一方、米国では、ソフトバンクモバイルの米国通信キャリア買収に伴う技術支援と大手日本メーカーの米国市場進出に伴うローカライズ開発・検証支援を目的に、昨年1月に子会社が営業を開始した。設立当初から受注が見込まれていたソフトバンクモバイルやメーカーからの案件に加え、その他の複数の通信キャリアとメーカーからの受注や引き合いもあり、立ち上がりは順調。今期下期からは新たに受注した日本の大手メーカーの北米モデルの検証案件がスタートした。現地での拠点拡充と採用拡大による体制強化を並行して進めている。
 
 
 
第3四半期末の総資産は前期末に比べて97百万円増の203億52百万円。利益の増加でキャッシュ・フローも増加している事から、一段の借入金の削減を進めた。流動比率229.5%(前期末216.5%)、固定比率35.3%(同39.4%)、自己資本比率64.5%(同63.4%)。
 
 
2015年3月期業績予想
 
 
 
通期業績予想に変更はなく、前期比3.0%の増収、同27.0%の経常増益
売上構成比が最も大きいリューション営業の見通しが慎重なため、売上高全体では小幅な伸びにとどまるが、新たなビジネスモデルの構築が進むソリューションデザイン事業、収益機会の拡大を図るフレームワークデザイン事業、ビジネスモデルの再構築が完了したITサービス事業、及びサービスの高付加価値が進むソリューション営業の各事業の売上が収益性の改善を伴って増加する。
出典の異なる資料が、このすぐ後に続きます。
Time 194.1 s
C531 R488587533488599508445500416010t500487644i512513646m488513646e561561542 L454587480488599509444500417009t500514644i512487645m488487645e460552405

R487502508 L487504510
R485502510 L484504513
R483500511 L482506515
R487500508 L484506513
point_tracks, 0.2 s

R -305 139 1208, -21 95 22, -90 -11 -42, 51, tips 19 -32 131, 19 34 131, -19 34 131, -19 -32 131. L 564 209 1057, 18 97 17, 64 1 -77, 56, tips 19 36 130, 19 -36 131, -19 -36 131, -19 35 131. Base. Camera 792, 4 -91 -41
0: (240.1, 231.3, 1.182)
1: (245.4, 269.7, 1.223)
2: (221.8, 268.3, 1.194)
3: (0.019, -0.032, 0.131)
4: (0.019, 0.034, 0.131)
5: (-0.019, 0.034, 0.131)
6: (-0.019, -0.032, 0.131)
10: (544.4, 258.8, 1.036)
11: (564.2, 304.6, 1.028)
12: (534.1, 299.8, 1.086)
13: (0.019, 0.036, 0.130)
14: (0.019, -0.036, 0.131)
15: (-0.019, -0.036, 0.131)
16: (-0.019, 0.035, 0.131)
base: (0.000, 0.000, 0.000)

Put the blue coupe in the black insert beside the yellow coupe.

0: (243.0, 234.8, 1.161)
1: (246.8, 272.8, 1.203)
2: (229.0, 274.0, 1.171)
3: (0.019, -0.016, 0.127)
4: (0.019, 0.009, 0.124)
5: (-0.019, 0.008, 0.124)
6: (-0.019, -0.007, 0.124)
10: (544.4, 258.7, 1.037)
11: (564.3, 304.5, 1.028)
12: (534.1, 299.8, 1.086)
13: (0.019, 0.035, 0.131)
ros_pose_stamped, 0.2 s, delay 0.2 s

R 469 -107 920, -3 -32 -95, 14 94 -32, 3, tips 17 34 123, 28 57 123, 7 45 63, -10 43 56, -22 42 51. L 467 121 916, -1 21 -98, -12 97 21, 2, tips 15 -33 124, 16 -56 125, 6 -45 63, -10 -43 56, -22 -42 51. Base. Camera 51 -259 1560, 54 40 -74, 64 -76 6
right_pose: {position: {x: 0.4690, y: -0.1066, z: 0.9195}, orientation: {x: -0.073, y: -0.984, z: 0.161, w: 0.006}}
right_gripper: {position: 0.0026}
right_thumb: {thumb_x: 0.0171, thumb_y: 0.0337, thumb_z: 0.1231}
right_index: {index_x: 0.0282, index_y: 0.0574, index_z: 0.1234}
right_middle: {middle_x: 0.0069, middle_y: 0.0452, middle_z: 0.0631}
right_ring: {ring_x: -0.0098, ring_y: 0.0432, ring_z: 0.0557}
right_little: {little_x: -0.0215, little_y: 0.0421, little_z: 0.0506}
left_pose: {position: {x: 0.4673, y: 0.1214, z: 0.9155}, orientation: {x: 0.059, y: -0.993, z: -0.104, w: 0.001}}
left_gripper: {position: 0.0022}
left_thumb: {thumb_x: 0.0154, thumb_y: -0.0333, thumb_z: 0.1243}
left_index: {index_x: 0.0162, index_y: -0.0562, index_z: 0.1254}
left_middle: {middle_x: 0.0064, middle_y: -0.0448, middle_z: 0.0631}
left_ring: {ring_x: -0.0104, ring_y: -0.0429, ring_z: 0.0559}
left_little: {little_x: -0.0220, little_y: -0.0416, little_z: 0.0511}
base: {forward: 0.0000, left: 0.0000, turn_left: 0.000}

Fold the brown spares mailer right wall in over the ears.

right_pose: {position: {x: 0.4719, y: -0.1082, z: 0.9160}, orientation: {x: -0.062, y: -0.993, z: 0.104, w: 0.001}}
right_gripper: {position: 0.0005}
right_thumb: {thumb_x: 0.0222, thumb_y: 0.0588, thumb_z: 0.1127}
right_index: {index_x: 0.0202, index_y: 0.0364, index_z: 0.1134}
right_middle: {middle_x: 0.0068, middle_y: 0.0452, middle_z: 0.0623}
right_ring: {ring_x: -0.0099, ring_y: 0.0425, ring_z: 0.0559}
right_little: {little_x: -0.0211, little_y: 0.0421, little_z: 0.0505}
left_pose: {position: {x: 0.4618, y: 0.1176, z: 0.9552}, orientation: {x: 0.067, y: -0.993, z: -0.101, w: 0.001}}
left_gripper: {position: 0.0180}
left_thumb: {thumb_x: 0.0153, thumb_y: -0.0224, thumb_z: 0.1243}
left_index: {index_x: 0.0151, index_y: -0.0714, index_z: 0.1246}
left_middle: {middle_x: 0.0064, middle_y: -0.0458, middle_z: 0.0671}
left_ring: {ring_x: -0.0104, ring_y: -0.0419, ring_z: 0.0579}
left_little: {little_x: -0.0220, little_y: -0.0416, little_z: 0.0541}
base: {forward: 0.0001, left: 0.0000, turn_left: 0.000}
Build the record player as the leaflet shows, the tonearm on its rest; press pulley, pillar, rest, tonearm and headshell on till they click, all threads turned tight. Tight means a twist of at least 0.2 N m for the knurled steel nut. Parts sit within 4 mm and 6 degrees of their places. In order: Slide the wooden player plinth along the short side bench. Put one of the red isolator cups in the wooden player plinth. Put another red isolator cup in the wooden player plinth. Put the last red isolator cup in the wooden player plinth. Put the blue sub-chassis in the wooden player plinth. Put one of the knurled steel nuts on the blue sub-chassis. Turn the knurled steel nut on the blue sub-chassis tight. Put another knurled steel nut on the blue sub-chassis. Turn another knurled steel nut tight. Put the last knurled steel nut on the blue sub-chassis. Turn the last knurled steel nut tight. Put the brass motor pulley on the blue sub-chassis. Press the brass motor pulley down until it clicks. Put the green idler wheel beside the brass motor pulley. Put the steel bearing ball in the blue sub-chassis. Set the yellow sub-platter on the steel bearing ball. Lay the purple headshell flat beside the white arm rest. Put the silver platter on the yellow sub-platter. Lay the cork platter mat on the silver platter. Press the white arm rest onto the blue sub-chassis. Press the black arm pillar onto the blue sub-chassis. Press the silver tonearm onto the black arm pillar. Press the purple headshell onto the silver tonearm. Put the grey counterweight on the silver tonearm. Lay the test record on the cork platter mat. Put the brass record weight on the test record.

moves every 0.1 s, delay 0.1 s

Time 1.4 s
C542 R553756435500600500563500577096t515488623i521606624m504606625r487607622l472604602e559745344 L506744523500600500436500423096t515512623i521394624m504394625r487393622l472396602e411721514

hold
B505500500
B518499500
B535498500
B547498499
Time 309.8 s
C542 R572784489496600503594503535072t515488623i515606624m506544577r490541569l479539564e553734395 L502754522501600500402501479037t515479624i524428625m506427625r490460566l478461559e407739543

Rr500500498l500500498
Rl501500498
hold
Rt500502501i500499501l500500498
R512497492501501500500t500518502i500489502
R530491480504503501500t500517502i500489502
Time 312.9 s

また、タイ子会社や米国子会社が通期で寄与する海外事業やラインナップの拡充が進むコンシューマサービス事業は共に売上が損益分岐点に達する見込み。

配当は1株当たり15円の期末配当を予定。同社は機動的なM&Aを念頭に資金確保に努めつつ、配当性向40~50%を目処に配当を実施していく考え。
 
 
 
今後の注目点
市場が縮小傾向にある端末開発支援や利益率の低い物販等のビジネスから、市場の拡大が見込まれるアプリやサービスの企画・開発・検証・運用支援や付加価値の高いソリューションへのシフトが進んでいる。また、「ALLシステナ体制」による営業活動も成果をあげている。この結果、通期予想に対する進捗率は、売上高75.4%、営業利益72.8%、経常利益77.4%、純利益88.5%と順調。四半期毎に業績モーメンタムが強さを増している事から、通期業績の上振れ期待が高まっている。